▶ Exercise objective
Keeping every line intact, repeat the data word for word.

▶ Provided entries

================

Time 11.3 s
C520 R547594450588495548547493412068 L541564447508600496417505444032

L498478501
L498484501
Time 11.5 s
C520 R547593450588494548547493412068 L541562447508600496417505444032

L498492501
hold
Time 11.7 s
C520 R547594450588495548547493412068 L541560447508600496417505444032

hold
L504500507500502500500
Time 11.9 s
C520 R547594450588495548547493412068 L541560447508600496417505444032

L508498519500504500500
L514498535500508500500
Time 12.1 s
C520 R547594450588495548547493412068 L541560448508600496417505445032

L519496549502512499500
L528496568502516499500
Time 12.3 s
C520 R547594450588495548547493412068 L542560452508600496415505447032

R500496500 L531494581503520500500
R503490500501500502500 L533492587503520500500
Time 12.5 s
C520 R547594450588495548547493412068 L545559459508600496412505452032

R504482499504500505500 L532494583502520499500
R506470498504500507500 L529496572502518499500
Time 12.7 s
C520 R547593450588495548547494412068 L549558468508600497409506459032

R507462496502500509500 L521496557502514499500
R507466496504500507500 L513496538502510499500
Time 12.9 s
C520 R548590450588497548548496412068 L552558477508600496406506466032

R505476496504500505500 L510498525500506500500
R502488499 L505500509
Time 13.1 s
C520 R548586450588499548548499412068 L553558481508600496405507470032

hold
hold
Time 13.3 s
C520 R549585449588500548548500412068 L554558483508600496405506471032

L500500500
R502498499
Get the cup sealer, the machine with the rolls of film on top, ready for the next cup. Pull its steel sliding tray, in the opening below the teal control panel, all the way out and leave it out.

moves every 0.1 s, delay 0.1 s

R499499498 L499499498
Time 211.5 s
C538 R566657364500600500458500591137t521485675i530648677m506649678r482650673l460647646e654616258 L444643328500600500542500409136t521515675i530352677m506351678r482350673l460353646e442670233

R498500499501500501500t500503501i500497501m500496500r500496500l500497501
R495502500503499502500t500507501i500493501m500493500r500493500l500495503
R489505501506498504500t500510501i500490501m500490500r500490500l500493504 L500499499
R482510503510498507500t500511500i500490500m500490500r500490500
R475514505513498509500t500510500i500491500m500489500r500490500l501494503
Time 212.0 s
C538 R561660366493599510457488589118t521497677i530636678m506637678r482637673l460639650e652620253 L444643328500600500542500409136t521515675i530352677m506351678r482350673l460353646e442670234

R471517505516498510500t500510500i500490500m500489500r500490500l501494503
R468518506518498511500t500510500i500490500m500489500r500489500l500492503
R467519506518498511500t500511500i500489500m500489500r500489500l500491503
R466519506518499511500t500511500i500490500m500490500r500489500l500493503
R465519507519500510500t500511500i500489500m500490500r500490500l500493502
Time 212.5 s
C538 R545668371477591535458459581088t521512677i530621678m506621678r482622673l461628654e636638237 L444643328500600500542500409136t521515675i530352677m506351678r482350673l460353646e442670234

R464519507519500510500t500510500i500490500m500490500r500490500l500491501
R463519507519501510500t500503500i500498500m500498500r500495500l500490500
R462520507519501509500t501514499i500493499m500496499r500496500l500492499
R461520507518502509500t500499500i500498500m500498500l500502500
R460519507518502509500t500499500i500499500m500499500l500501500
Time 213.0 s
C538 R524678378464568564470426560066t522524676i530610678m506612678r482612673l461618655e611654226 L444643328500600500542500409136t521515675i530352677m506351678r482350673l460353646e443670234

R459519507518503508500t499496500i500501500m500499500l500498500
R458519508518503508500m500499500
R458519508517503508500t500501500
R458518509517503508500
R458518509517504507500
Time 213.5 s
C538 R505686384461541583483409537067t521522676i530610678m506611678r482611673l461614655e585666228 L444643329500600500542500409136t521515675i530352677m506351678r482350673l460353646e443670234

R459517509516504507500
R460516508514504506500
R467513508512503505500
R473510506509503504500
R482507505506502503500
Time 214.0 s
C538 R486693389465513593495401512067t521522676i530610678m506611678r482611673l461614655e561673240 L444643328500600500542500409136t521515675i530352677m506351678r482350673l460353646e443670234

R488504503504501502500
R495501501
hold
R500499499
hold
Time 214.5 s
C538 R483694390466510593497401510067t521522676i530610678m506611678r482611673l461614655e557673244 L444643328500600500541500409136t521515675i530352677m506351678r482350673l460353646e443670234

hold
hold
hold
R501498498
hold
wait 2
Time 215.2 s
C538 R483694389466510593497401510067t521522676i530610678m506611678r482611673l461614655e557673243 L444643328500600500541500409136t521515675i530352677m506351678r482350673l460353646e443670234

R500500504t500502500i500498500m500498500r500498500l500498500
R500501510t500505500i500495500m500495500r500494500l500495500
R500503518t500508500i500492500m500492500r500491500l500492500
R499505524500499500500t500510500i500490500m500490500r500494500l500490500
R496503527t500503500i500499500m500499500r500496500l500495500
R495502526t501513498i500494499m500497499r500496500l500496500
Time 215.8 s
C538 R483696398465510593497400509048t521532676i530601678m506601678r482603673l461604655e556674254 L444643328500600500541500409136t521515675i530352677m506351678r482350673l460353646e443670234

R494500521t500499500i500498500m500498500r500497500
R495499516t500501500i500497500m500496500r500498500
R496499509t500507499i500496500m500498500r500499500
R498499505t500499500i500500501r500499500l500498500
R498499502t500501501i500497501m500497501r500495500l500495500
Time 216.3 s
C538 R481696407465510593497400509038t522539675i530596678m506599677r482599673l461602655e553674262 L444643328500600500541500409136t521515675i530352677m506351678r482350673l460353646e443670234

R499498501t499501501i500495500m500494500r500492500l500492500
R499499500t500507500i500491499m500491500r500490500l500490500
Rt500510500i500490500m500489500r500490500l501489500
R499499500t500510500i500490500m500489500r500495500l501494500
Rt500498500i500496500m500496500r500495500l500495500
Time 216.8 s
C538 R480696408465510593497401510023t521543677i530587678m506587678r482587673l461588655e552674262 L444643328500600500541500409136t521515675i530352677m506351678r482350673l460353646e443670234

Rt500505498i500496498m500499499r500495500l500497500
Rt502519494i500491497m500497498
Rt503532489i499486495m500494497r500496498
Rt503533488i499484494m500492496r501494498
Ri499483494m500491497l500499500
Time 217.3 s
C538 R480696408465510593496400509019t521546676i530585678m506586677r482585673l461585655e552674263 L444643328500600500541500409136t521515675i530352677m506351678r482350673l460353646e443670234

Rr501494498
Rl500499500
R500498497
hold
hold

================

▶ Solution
Time 11.3 s
C520 R547594450588495548547493412068 L541564447508600496417505444032

L498478501
L498484501
Time 11.5 s
C520 R547593450588494548547493412068 L541562447508600496417505444032

L498492501
hold
Time 11.7 s
C520 R547594450588495548547493412068 L541560447508600496417505444032

hold
L504500507500502500500
Time 11.9 s
C520 R547594450588495548547493412068 L541560447508600496417505444032

L508498519500504500500
L514498535500508500500
Time 12.1 s
C520 R547594450588495548547493412068 L541560448508600496417505445032

L519496549502512499500
L528496568502516499500
Time 12.3 s
C520 R547594450588495548547493412068 L542560452508600496415505447032

R500496500 L531494581503520500500
R503490500501500502500 L533492587503520500500
Time 12.5 s
C520 R547594450588495548547493412068 L545559459508600496412505452032

R504482499504500505500 L532494583502520499500
R506470498504500507500 L529496572502518499500
Time 12.7 s
C520 R547593450588495548547494412068 L549558468508600497409506459032

R507462496502500509500 L521496557502514499500
R507466496504500507500 L513496538502510499500
Time 12.9 s
C520 R548590450588497548548496412068 L552558477508600496406506466032

R505476496504500505500 L510498525500506500500
R502488499 L505500509
Time 13.1 s
C520 R548586450588499548548499412068 L553558481508600496405507470032

hold
hold
Time 13.3 s
C520 R549585449588500548548500412068 L554558483508600496405506471032

L500500500
R502498499
Get the cup sealer, the machine with the rolls of film on top, ready for the next cup. Pull its steel sliding tray, in the opening below the teal control panel, all the way out and leave it out.

moves every 0.1 s, delay 0.1 s

R499499498 L499499498
Time 211.5 s
C538 R566657364500600500458500591137t521485675i530648677m506649678r482650673l460647646e654616258 L444643328500600500542500409136t521515675i530352677m506351678r482350673l460353646e442670233

R498500499501500501500t500503501i500497501m500496500r500496500l500497501
R495502500503499502500t500507501i500493501m500493500r500493500l500495503
R489505501506498504500t500510501i500490501m500490500r500490500l500493504 L500499499
R482510503510498507500t500511500i500490500m500490500r500490500
R475514505513498509500t500510500i500491500m500489500r500490500l501494503
Time 212.0 s
C538 R561660366493599510457488589118t521497677i530636678m506637678r482637673l460639650e652620253 L444643328500600500542500409136t521515675i530352677m506351678r482350673l460353646e442670234

R471517505516498510500t500510500i500490500m500489500r500490500l501494503
R468518506518498511500t500510500i500490500m500489500r500489500l500492503
R467519506518498511500t500511500i500489500m500489500r500489500l500491503
R466519506518499511500t500511500i500490500m500490500r500489500l500493503
R465519507519500510500t500511500i500489500m500490500r500490500l500493502
Time 212.5 s
C538 R545668371477591535458459581088t521512677i530621678m506621678r482622673l461628654e636638237 L444643328500600500542500409136t521515675i530352677m506351678r482350673l460353646e442670234

R464519507519500510500t500510500i500490500m500490500r500490500l500491501
R463519507519501510500t500503500i500498500m500498500r500495500l500490500
R462520507519501509500t501514499i500493499m500496499r500496500l500492499
R461520507518502509500t500499500i500498500m500498500l500502500
R460519507518502509500t500499500i500499500m500499500l500501500
Time 213.0 s
C538 R524678378464568564470426560066t522524676i530610678m506612678r482612673l461618655e611654226 L444643328500600500542500409136t521515675i530352677m506351678r482350673l460353646e443670234

R459519507518503508500t499496500i500501500m500499500l500498500
R458519508518503508500m500499500
R458519508517503508500t500501500
R458518509517503508500
R458518509517504507500
Time 213.5 s
C538 R505686384461541583483409537067t521522676i530610678m506611678r482611673l461614655e585666228 L444643329500600500542500409136t521515675i530352677m506351678r482350673l460353646e443670234

R459517509516504507500
R460516508514504506500
R467513508512503505500
R473510506509503504500
R482507505506502503500
Time 214.0 s
C538 R486693389465513593495401512067t521522676i530610678m506611678r482611673l461614655e561673240 L444643328500600500542500409136t521515675i530352677m506351678r482350673l460353646e443670234

R488504503504501502500
R495501501
hold
R500499499
hold
Time 214.5 s
C538 R483694390466510593497401510067t521522676i530610678m506611678r482611673l461614655e557673244 L444643328500600500541500409136t521515675i530352677m506351678r482350673l460353646e443670234

hold
hold
hold
R501498498
hold
wait 2
Time 215.2 s
C538 R483694389466510593497401510067t521522676i530610678m506611678r482611673l461614655e557673243 L444643328500600500541500409136t521515675i530352677m506351678r482350673l460353646e443670234

R500500504t500502500i500498500m500498500r500498500l500498500
R500501510t500505500i500495500m500495500r500494500l500495500
R500503518t500508500i500492500m500492500r500491500l500492500
R499505524500499500500t500510500i500490500m500490500r500494500l500490500
R496503527t500503500i500499500m500499500r500496500l500495500
R495502526t501513498i500494499m500497499r500496500l500496500
Time 215.8 s
C538 R483696398465510593497400509048t521532676i530601678m506601678r482603673l461604655e556674254 L444643328500600500541500409136t521515675i530352677m506351678r482350673l460353646e443670234

R494500521t500499500i500498500m500498500r500497500
R495499516t500501500i500497500m500496500r500498500
R496499509t500507499i500496500m500498500r500499500
R498499505t500499500i500500501r500499500l500498500
R498499502t500501501i500497501m500497501r500495500l500495500
Time 216.3 s
C538 R481696407465510593497400509038t522539675i530596678m506599677r482599673l461602655e553674262 L444643328500600500541500409136t521515675i530352677m506351678r482350673l460353646e443670234

R499498501t499501501i500495500m500494500r500492500l500492500
R499499500t500507500i500491499m500491500r500490500l500490500
Rt500510500i500490500m500489500r500490500l501489500
R499499500t500510500i500490500m500489500r500495500l501494500
Rt500498500i500496500m500496500r500495500l500495500
Time 216.8 s
C538 R480696408465510593497401510023t521543677i530587678m506587678r482587673l461588655e552674262 L444643328500600500541500409136t521515675i530352677m506351678r482350673l460353646e443670234

Rt500505498i500496498m500499499r500495500l500497500
Rt502519494i500491497m500497498
Rt503532489i499486495m500494497r500496498
Rt503533488i499484494m500492496r501494498
Ri499483494m500491497l500499500
Time 217.3 s
C538 R480696408465510593496400509019t521546676i530585678m506586677r482585673l461585655e552674263 L444643328500600500541500409136t521515675i530352677m506351678r482350673l460353646e443670234

Rr501494498
Rl500499500
R500498497
hold
hold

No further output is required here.